Moody's Investors Service has upgraded its ratings on several tranches of a Hong Kong CMBS deal, due to the transaction's robust performance in difficult economic circumstances. The move is likely to encourage potential issuers of CMBS transactions in Hong Kong and make deals more efficient.

The transaction in question - Harbour City Funding 1 - was issued by property group Wharf Holdings in February 1999 and backed by a portfolio of retail and office properties. It was lead managed by Merrill Lynch and totaled US$575.2 million - at the time, the biggest ever non-Japan Asian ABS deal.

Five series of notes were upgraded: series B1 US$70 million floating rate notes, from Aa2 to Aa1; series B2 HK$319.9 million floating rate notes, from Aa2 to Aa1; series B3 HK$67.5 million fixed rate notes, from Aa2 to Aa1; series C2 HK$260 million floating rate notes, from A2 to A1; and series C3 HK$295.3 million fixed rate notes, from A2 to A1.

Not surprisingly, the triple-A ratings assigned to the senior tranches, A1 through A3, have remained the same. So too has the A3 rating of the C1 series US$54.05 million floating rate notes, which was not fully covered for convertibility and transferability by the swap provided by Merrill Lynch, which allowed the other notes to be rated above Hong Kong's A3 foreign currency sovereign ceiling.
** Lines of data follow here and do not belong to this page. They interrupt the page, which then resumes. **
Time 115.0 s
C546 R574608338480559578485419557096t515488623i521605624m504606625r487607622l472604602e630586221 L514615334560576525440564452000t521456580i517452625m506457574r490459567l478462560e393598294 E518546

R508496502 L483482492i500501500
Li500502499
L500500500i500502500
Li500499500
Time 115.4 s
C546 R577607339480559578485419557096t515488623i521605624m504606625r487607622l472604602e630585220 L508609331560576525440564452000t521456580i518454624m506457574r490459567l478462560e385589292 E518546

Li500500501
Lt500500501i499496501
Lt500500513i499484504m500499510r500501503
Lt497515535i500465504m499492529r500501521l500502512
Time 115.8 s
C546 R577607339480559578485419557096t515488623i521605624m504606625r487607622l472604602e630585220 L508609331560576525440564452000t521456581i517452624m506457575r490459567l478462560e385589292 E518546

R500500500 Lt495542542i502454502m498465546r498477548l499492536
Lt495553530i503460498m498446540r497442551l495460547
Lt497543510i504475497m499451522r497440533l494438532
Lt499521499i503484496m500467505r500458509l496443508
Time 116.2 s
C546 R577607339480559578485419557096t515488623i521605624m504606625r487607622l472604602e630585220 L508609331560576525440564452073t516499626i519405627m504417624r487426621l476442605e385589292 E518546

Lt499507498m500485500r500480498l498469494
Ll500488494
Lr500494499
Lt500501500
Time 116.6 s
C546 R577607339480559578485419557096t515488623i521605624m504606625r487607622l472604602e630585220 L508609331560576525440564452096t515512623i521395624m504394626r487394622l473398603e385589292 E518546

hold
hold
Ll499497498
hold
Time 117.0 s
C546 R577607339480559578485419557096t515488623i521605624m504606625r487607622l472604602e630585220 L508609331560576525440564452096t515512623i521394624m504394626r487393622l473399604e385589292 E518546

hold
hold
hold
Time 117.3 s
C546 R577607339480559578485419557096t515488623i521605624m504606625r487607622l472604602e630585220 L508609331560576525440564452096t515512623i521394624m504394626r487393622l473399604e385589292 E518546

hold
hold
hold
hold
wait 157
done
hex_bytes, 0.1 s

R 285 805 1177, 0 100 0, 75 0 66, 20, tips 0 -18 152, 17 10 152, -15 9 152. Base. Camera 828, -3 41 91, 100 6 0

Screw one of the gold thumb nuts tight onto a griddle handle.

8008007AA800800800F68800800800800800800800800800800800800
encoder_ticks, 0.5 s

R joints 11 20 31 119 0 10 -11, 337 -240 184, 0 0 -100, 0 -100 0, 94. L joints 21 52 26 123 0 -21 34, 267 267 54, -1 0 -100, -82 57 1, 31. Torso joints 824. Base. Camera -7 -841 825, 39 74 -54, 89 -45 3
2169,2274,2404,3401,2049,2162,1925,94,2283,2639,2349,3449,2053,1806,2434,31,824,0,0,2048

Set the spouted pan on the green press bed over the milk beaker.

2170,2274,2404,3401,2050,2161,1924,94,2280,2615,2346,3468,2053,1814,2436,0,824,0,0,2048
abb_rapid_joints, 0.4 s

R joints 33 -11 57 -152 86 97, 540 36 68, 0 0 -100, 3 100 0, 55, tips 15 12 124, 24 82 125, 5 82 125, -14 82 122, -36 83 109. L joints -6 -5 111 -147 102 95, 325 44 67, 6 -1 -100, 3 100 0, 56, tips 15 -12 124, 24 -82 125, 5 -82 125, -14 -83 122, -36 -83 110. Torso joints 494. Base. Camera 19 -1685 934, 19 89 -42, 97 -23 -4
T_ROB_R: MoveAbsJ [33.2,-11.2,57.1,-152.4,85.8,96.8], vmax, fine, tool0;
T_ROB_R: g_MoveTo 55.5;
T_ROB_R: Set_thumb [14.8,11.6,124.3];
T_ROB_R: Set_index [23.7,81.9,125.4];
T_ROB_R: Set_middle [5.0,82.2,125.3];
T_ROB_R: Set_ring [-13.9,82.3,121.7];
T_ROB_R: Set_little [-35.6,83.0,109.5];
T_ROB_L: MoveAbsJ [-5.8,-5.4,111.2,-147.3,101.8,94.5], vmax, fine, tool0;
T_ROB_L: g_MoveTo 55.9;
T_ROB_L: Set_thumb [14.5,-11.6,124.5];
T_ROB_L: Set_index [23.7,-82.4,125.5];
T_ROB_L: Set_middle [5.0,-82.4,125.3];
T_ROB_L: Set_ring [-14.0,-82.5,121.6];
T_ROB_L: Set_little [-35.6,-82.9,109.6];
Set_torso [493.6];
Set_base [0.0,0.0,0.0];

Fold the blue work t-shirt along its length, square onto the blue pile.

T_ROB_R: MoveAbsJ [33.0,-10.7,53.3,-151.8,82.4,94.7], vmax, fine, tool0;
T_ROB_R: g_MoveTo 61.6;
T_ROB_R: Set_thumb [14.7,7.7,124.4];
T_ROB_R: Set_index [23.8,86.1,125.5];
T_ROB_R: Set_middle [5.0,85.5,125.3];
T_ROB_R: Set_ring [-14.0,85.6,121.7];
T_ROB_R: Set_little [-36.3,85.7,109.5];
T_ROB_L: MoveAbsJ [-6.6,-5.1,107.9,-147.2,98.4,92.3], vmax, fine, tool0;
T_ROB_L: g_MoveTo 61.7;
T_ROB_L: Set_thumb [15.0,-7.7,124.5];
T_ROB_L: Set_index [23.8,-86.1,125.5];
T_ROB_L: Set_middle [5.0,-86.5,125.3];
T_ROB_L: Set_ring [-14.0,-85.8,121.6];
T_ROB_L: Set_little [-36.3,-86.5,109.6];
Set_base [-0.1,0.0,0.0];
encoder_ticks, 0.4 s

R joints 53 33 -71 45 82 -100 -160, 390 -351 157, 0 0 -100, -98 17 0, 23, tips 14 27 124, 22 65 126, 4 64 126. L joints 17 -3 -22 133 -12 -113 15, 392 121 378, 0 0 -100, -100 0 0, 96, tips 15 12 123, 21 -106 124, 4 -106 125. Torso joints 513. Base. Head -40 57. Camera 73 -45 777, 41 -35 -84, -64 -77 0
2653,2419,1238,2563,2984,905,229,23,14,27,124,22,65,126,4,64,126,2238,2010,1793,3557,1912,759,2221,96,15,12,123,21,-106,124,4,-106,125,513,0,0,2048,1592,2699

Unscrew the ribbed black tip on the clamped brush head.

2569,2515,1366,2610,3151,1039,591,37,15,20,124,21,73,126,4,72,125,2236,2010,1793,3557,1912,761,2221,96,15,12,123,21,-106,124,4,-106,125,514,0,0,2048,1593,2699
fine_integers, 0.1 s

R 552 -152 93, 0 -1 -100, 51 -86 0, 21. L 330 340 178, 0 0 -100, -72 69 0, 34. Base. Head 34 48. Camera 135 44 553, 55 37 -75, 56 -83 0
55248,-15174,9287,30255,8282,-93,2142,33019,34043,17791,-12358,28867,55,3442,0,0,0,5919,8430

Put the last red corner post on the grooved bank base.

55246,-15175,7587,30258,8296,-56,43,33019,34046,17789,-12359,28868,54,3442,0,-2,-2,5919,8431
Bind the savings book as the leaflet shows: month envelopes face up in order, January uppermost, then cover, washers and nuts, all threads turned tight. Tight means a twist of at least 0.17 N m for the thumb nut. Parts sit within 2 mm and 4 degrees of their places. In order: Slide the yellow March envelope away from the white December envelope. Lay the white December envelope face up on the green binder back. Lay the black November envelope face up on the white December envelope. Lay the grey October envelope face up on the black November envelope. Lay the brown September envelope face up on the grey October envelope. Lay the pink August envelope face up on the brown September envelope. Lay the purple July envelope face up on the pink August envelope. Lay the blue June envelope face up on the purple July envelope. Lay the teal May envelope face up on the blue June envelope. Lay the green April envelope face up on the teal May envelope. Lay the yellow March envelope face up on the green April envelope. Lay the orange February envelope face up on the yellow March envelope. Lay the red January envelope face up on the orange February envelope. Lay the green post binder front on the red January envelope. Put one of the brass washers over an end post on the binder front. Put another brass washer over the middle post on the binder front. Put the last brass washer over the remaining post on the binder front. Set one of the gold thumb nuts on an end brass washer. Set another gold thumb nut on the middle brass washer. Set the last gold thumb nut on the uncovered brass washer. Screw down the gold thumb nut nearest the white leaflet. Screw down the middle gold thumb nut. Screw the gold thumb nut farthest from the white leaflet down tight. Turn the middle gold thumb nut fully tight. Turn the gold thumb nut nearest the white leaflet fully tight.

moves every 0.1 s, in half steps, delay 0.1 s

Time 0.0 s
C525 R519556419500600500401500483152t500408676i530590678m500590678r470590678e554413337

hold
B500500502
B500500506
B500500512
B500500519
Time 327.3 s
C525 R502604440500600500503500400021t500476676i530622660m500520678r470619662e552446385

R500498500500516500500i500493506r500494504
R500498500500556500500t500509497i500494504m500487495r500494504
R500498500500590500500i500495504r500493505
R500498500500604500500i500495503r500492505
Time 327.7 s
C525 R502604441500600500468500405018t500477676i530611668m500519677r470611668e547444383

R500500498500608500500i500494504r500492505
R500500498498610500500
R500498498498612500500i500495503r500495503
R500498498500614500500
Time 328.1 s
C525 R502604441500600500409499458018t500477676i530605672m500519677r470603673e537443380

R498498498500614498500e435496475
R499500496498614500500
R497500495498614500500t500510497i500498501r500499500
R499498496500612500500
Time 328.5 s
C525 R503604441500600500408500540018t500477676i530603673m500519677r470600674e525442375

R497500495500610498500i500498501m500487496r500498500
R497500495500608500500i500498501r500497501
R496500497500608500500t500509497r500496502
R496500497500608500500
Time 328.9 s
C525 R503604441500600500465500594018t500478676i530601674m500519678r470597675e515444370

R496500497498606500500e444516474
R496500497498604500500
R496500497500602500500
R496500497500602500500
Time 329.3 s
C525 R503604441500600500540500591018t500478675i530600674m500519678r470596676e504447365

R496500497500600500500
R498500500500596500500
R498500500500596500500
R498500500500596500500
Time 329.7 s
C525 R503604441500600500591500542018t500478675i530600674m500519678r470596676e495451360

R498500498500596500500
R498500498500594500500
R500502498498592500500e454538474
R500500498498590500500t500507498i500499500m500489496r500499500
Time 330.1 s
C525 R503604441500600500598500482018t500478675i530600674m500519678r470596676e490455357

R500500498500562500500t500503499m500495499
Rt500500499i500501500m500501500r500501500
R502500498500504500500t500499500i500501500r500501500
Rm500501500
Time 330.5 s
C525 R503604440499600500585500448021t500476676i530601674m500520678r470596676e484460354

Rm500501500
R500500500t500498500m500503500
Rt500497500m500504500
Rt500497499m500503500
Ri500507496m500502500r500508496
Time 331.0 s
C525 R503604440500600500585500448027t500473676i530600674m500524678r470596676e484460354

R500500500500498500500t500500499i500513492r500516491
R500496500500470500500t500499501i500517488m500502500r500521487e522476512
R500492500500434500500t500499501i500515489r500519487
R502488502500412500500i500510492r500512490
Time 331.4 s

Fitch IBCA also rated the deal, but it is not known whether Fitch has any plans to take a similar move.

Moody's took the action because, while there has been some decline in the rental and occupancy rates in the office sites in the property portfolio, this has been more than compensated for by an increase in occupancy in the retail portions of the portfolio.

Taken together, cashflows have stayed at about the same level as when the deal launched, said Jerome Cheng, an associate analyst in the agency's Hong Kong structured finance team.

Just as importantly, this has happened during a time when the Hong Kong commercial property market has experienced its worst downturn for many years, in the aftermath of the Asian financial crisis. "When the deal was done we were still in the middle of the financial crisis, so the assumption we took was that the commercial property sector would come under severe pressure," explained Michael Ye, the head of Moody's structured finance team in Hong Kong. "But, while there was severe pressure, these particular properties weathered the storm better than we expected."

Issuers considering future CMBS deals and those with deals in the pipeline will welcome the news and the possibility that rating agencies may be able to make less conservative assumptions on future deals thanks to the Harbour City Funding's robust performance in a difficult environment.

Property firm Paliburg, for instance, is closing in on its first CMBS transaction, backed by its Kowloon City Plaza and Paliburg Plaza buildings. The deal, which is being arranged by SG Asia and is expected to be worth between HK$800 million (US$103 million) and HK$1 billion, is scheduled to hit the local market in the next few weeks.